Wednesday, October 22, 2008

Premature optimization is the root of all evil - not only in the Agile world

Picture courtesy of gutter@flickr
I was just reading an excellent book by Josh Bloch, namely "Effective Java, Second Edition" and I was on the optimization subject when it happened. It was funny coincidence but I think it was just a sign for me to write this post.

It doesn't relate to the Agility in any way but it relates to the quality of software so it should be definitely published here. And it all started very innocently - from publishing blog post with the solution to some annoying problem.

In this post I will tell you how easily you can fall into really dangerous and ugly development problems starting optimizing your software too early. I hope you will like the story.

Start with the simplest possible solutions...


I've been reading "must-read" book for all Java developers, namely "Effective Java (2nd Edition)" by Josh Bloch and I was just reading "Optimize judiciously" chapter. In the same time I was doing some Java EE development and I encountered a problem with Struts2 file upload capabilities. I found a solution and posted it to my private blog: http://java2jee.blogspot.com/2008/09/solution-to-struts2-upload-file-error.html. "This has nothing to do with the optimization", you may think - and I thought the same but it's wrong assumption.

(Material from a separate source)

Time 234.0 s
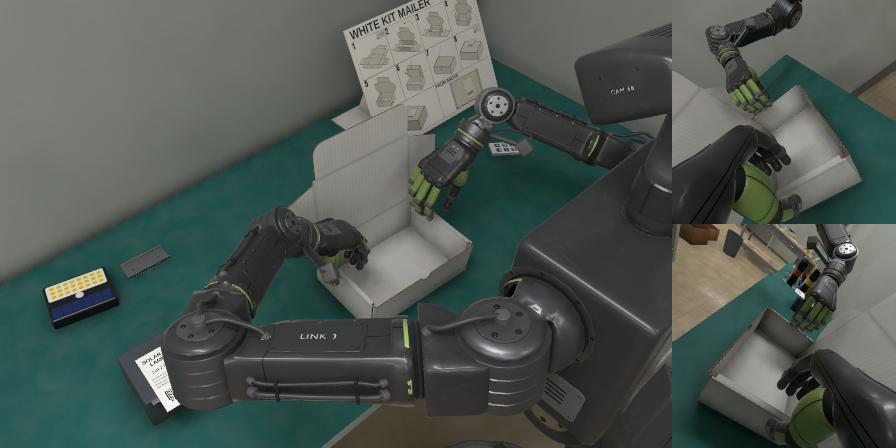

After few days I received a comment to this post from anonymous user with an "optimized solution". The author of this post wanted to optimize this line of Java code:

if (string.contains(
"the request was rejected because its size")) {
with this code:

public static Pattern REJECTED_FILE_SIZE_PATTERN
= Pattern.compile(".*reject.*size.*");
...
if (REJECTED_FILE_SIZE_PATTERN.matcher(string).matches()) {


I always considered myself as a seasoned Java developer (hopefully it is still true :) but after receiving this comment I was quite worried. "Why I'm not using regular expressions to check strings? Isn't it much faster", I thought. I was even thinking: "Maybe it's time to become a manager? - my Java/technical knowledge is deteriorating..."

"But hey! I will not let it go like this" - I thought. I wrote a simple Java program to test the performance of both solutions:

import java.util.regex.Pattern;

public class Test {
public static void main(String[] args) {
int count = 1000000;
Pattern p = Pattern.compile(".*reject.*size.*");
String matching = "the request was rejected because"
+ "its size (1234) some other text";

long start = System.currentTimeMillis();
for (int i = 0; i < count; i++) {
if (matching.contains(
"the request was rejected because its size")) {
// do nothing
}
}
System.out.printf(
"contains() matching: %dms%n",
System.currentTimeMillis() - start);

start = System.currentTimeMillis();
for (int i = 0; i < count; i++) {
if (p.matcher(matching).matches()) {
// do nothing
}
}
System.out.printf(
"matches() matching: %dms%n",
System.currentTimeMillis() - start);
}
}
On my machine the standard contains() solution is 50 to 80 times faster than the solution with regexp matcher. What a disastrous effect this could have when applied in the whole application! I can't even imagine.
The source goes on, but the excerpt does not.